[OPINION] The SDCC Outrage Is Getting Out Of Control

Deadpool Duck from SDCC, picture courtesy of Brickset

It seems every time Lego does something at San Diego Comic Con, a mob forms. Well, two kinds of mobs. There’s the small mob of Con goers who charge like stampeding rhinos to scoop up eight grams of molded plastic, and then there’s the internet mob of angry people who rant and rave about the “horrible figures” and the “horrible after-market eBay prices.”

Granted, this is a gross generalization – I’ve seen people on both sides handle this like mature and reasonable people. Then again, it seems the problem is getting worse and worse each year.

First, I want to slash down the argument that Lego should stop the exclusive minifigures. What many Lego fans forget to realize is that San Diego Comic Con is an exclusive event, and every other company and organization and studio that is there is handing out exclusive tokens. It is not unreasonable for a special event to treat its special guests in a special way. What the Lego community does not understand is that not everything about Lego’s presence at Comic Con is about the fans – a good portion is about the fans who visited Lego at Comic Con.

Vixen from SDCC, picture courtesy of Brickset

Think about it for just a second – the SDCC Lego fans are fans who have deliberately taken time to interact with Lego at the event, at the expense of tickets, line-waiting, and sometimes travel expenses, airfare, accommodations, etc.
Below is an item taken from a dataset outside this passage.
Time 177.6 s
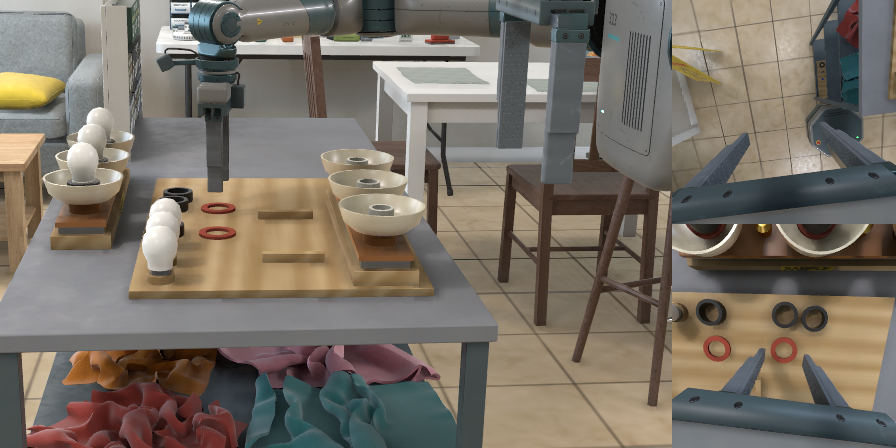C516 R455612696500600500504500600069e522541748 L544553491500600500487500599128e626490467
It’s a big event and for the fans who take the time to interact with Lego, it does not seem unreasonable for them to walk away with a special token commemorating their time.

In simple terms: it’s not all about you.

My hands are not entirely clean when it comes to SDCC ranting – I was very unhappy with 2016’s ATOM minifigure from the DC CW shows. It was only when I sat down and asked myself why I was so freaking upset that I realized I was making a big deal over something not so significant. I’ve had my fair share of turning down Lego sets because I could not afford them, or realizing there and then was not the place or time. There are hundreds of minifigures I’ve missed out on, and the ATOM was one such minifigure. I know Lego will probably not produce another one like it, but I can live with that.

I don’t need one more minifigure, let alone one more SDCC minifigure, as much as I tell myself I do.

That experience changed how I viewed this years’ Vixen minifigure, yet another character I enjoyed from the DC CW shows. Instead of ranting about why I cannot have it, I’ve decided to be happy for the SDCC goers who got one. I’m sincerely happy you had a good time and have something to commemorate the event. Would I like one? Yes. Am I going to storm around the web raving about why the whole system is horrible? No.

Finally, one more dose of savagery – or insight, your choice. Lego does not owe you a thing just because you’re a fan. That’s right, Lego does not owe you anything because you engaged in a monetary transaction for a box of bricks and minifigures. Lego does have a right to thank engagers – the VIP producers, the Ambassadors, the event attenders, and, yes, the SDCC goers. Lego does not owe, or have to give, the regular fans a chance to get a piece of the action at SDCC. In fact, the Twitter giveaways are generosity in and of themselves, yet people still complain about the exclusivity!

Truly, it is sad to think that some people allow eight grams of specially printed plastic to ruin their day.

I won’t take the time to go into after-market eBay “scalping” as that is another animal of its own. I understand there will still be angry, frustrated, people after reading this who will disagree vehemently.

I don’t need one more minifigure, let alone one more SDCC minifigure, as much as I tell myself I do.

My dad always gave me an eye roll when I mentioned how I wanted to get (insert exclusive set) and always said “funny how everything’s an exclusive …” It’s a comment that, to my shame, I’ve mocked on occasion. He was right, though – there’s always a new exclusive, a new trinket for fans to emotionally attach to as they lament the struggle of getting it. But then again, when was Lego so much about collecting trinkets as it was creativity, inspiration, community, and the joy of creating and innovating with what you have in front of you?

Maybe that’s worth much more than a $299.95 after market Deadpool Duck or a $170.00 ATOM.